We described why the set of all realvalued functions defined

We described why the set of all real-valued functions defined on the interval [a, b] is a vector space. The set of all continuous functions on [a, b], which we sometimes write as C[a, b] is a subspace. (a) What facts about continuous functions from calculus prove that C[a, b] is in fact a subspace? (b) Show that {f elementof C[a, b]: f(a) = f(b)} is a subspace of C[a, b].

Solution

Let V be the vector space of all real valued functions on [a,b] and

W be the set of all continuous functions on [a,b].

Clearly W is a subset of V.

(a) W is a subspace of V.

Proof: Let f and g be in V.

we know that the sum of two continuous functions is continuous.

So (f+g) , defined by (f+g)(x) =f(x) +g(x) is continuous on [a,b], as f and g are so.

Thus W is closed under (vector) addition.

Next, let f be in W, and c be a scalar-any real number.

f being continuous on [a,b], the function (cf) defined by (cf)(x)=cf(x) (this is the product two continuous functions, one of them constant and the other the function g) is continuous.

Thus W is closed under scalar multiplication.

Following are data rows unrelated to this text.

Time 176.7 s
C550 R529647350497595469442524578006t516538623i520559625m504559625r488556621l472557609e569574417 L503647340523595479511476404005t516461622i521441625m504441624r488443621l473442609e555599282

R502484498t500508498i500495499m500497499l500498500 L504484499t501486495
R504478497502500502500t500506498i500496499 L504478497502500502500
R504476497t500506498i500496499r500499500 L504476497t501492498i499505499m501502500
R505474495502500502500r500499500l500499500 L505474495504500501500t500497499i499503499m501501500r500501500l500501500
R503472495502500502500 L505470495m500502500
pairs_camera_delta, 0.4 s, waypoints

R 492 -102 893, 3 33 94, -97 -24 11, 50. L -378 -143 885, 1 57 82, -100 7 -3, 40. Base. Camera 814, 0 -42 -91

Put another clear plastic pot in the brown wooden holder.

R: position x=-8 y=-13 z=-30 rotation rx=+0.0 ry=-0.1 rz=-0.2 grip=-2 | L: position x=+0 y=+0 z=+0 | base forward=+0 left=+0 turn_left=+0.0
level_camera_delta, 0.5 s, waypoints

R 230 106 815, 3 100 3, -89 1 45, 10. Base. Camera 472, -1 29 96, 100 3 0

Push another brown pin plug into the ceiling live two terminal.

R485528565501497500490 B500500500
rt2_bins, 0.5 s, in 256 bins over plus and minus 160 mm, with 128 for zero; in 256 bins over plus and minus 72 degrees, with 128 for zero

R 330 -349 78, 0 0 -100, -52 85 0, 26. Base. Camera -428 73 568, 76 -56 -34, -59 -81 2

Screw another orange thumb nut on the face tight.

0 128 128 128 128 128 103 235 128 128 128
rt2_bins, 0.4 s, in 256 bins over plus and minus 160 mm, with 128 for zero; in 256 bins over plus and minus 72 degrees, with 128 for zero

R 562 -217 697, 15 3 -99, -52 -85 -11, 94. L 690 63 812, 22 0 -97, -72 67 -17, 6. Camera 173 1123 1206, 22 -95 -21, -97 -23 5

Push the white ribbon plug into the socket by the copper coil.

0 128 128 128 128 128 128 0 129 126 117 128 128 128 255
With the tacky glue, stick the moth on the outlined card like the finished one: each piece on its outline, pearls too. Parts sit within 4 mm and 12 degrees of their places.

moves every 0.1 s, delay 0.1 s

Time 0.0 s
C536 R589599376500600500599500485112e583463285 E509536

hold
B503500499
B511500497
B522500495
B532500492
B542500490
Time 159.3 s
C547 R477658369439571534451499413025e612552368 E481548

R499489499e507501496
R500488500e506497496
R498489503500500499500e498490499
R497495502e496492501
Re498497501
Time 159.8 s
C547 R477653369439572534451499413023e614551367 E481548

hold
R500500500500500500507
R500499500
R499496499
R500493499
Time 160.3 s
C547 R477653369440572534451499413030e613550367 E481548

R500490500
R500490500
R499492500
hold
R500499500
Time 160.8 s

These two facts prove that W is a subspace of V. (Note: The function 0 belongs to W--being a constant function, it is continuous)

(b) Now let U ={f: f continuous on [a,b] and f(a) =f(b)}.

To show that U is a subspace of W.=C[a,b].

1) U is additively closed.

If f and g belong to U, then f+g is clearly continuous on [a,b].

also (f+g)(a) =f(a)+g(a)

                    =f(b)+g(b) (as f and g belong to U)

                    = (f+g)(b).implies the sum f+g belongs to U

So U is additively closed.

(Note :the 0 function clearly belongs to U, as 0(a)=0(b) =0)

Let f be in U and c be any scalar.

(cf)(a) = c f(a)=cf(b) = (cf)(b) implies that U is closed under scalar multiplication.

Hence U is a subspace of W.